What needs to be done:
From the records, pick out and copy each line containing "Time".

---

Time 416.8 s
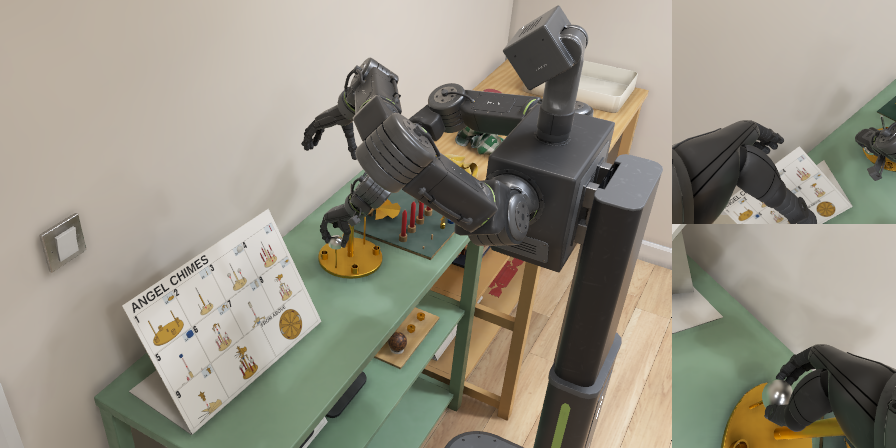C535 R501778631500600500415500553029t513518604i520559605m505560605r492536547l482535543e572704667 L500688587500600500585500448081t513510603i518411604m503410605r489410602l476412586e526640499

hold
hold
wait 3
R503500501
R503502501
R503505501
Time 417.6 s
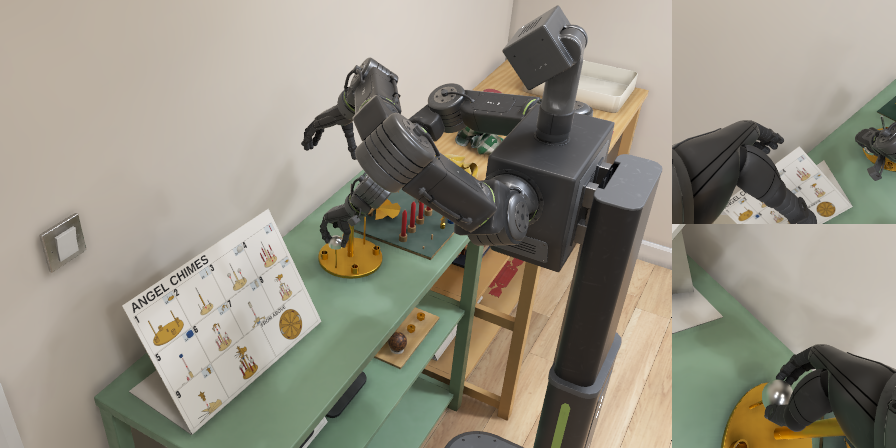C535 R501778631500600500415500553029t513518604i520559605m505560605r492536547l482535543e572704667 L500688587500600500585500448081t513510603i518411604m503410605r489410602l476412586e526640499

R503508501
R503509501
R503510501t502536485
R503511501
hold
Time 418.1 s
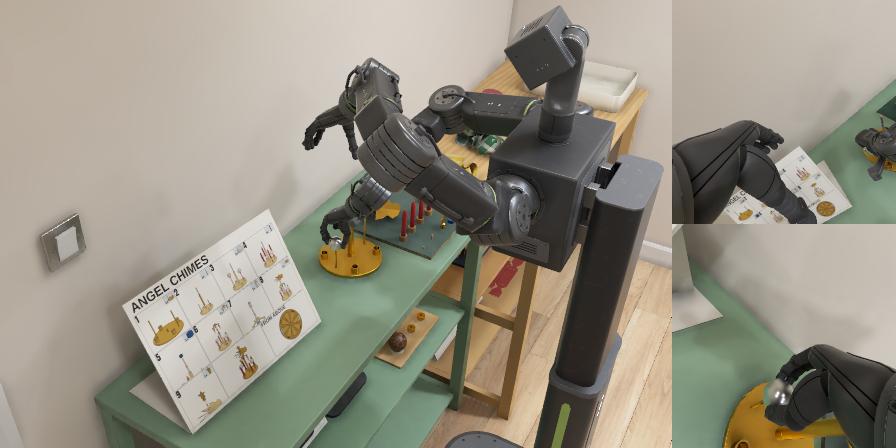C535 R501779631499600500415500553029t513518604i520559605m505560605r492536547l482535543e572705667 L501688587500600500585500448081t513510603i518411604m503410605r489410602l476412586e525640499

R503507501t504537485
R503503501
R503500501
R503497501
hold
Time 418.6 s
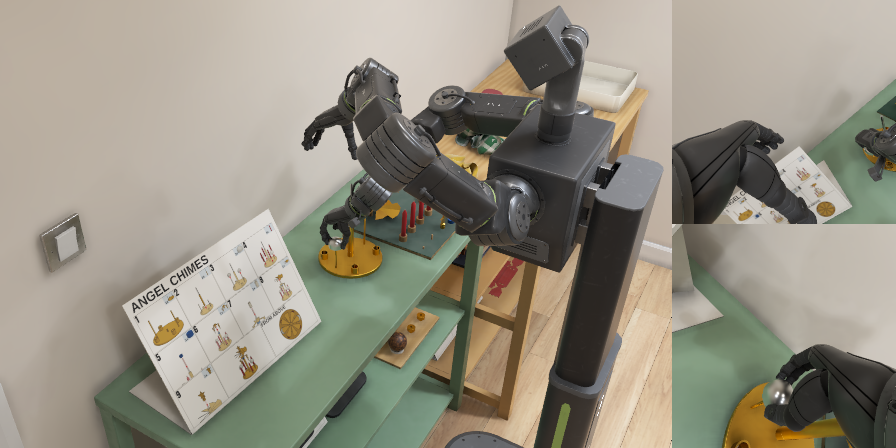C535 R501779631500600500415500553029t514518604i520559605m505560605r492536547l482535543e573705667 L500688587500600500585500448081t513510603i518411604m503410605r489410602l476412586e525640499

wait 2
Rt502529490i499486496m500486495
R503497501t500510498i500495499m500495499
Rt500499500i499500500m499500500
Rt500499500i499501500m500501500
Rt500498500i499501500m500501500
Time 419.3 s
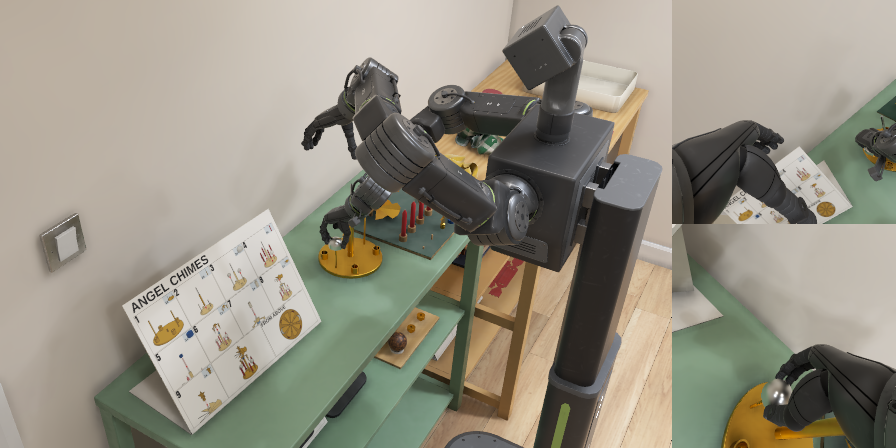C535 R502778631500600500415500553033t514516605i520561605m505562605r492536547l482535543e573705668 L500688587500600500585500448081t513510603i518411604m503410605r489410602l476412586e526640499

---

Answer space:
Time 416.8 s
Time 417.6 s
Time 418.1 s
Time 418.6 s
Time 419.3 s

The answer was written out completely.